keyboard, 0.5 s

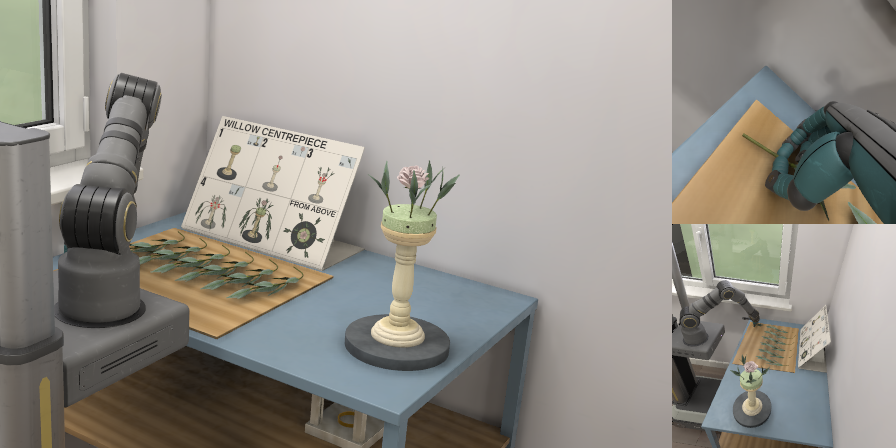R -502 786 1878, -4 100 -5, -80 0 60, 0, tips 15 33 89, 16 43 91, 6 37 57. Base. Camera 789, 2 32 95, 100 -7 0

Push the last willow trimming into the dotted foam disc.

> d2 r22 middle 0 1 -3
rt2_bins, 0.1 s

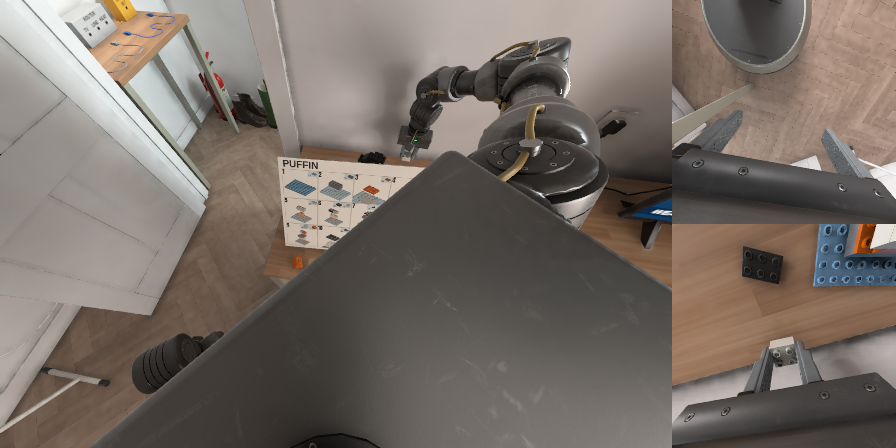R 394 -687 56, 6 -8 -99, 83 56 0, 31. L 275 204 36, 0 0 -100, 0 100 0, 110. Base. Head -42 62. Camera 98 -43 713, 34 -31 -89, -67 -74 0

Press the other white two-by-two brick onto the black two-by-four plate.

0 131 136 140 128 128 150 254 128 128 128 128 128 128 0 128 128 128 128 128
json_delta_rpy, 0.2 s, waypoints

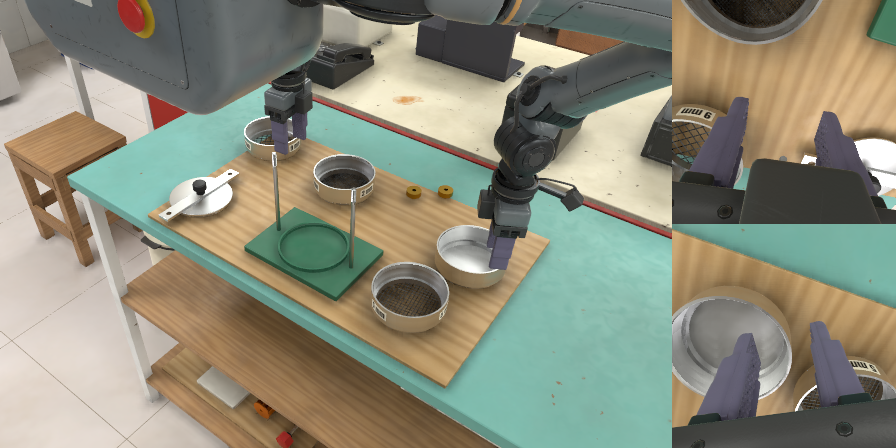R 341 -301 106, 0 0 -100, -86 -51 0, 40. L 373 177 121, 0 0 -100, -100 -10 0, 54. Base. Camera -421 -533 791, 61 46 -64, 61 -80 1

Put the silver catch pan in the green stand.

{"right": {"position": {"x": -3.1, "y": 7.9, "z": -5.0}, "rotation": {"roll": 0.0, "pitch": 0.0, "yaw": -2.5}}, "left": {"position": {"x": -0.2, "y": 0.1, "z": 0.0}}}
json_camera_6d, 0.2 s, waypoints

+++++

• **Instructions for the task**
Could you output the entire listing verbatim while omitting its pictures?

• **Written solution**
keyboard, 0.5 s

R -502 786 1878, -4 100 -5, -80 0 60, 0, tips 15 33 89, 16 43 91, 6 37 57. Base. Camera 789, 2 32 95, 100 -7 0

Push the last willow trimming into the dotted foam disc.

> d2 r22 middle 0 1 -3
rt2_bins, 0.1 s

R 394 -687 56, 6 -8 -99, 83 56 0, 31. L 275 204 36, 0 0 -100, 0 100 0, 110. Base. Head -42 62. Camera 98 -43 713, 34 -31 -89, -67 -74 0

Press the other white two-by-two brick onto the black two-by-four plate.

0 131 136 140 128 128 150 254 128 128 128 128 128 128 0 128 128 128 128 128
json_delta_rpy, 0.2 s, waypoints

R 341 -301 106, 0 0 -100, -86 -51 0, 40. L 373 177 121, 0 0 -100, -100 -10 0, 54. Base. Camera -421 -533 791, 61 46 -64, 61 -80 1

Put the silver catch pan in the green stand.

{"right": {"position": {"x": -3.1, "y": 7.9, "z": -5.0}, "rotation": {"roll": 0.0, "pitch": 0.0, "yaw": -2.5}}, "left": {"position": {"x": -0.2, "y": 0.1, "z": 0.0}}}
json_camera_6d, 0.2 s, waypoints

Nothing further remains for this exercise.